Шрифт:
Интервал:
Закладка:
Садко недолюбливал Морского Царя, считая его высокомерным и заносчивым. С другой стороны именно ему он был обязан своей жизнью, а перед этим — своим положением в Новгороде и, чего таить — богатством. Держит его на острове, как диковинную зверюшку, которая всегда может развлечь — это, конечно, обидно. Но зато именно потому, что он оказался на ограниченном пространстве на неограниченное время, появилась возможность оглянуться назад, оценить, так сказать, прошлую жизнь. Своих грехов у него было предостаточно, но это, оказывается, вовсе не означает, что он не должен брать на себя грехи других людей. Только так можно их простить, а себя, любимого, пусть Господь прощает.

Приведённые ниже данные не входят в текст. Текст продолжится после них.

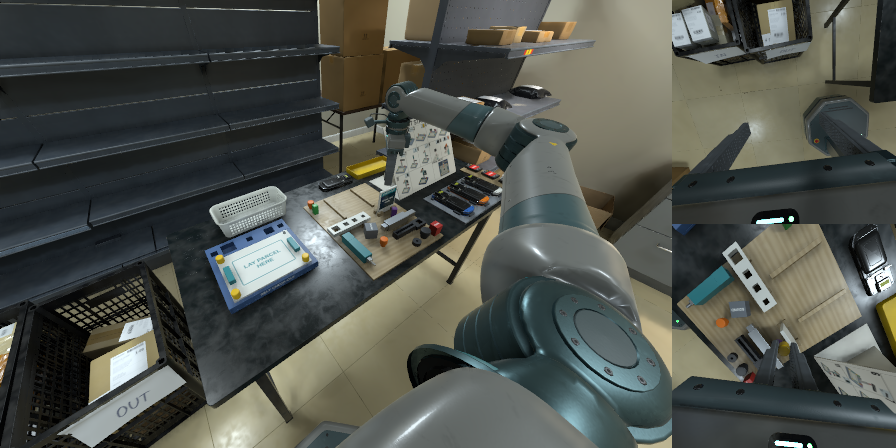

Музыкант невольно обратился мыслями к своей матери. Она ради детей своих отвергла редкий, но опасный дар[175]. Совершив такой кульбит, она отказалась от борьбы за саму себя, объясняя свой поступок чувством ответственности перед детьми. Конечно, она любила своих ребят, даже его, непутевого Родю Превысокого. Но чувство это выражалось в постоянной ругани, обидах и упреках. Поэтому уже столько лет, даже имея возможность въехать в Пижи на белом коне, как мечталось в детстве, он всячески от этого путешествия воздерживался. Разве он не относится к матери с глубоким почтением? Разве не волнуется о ее здоровье и достатке? Относится и волнуется, но все больше как-то издалека. Не было дня, чтоб не вспоминал своих родных, но поехать повидаться — это уже даже не планируется.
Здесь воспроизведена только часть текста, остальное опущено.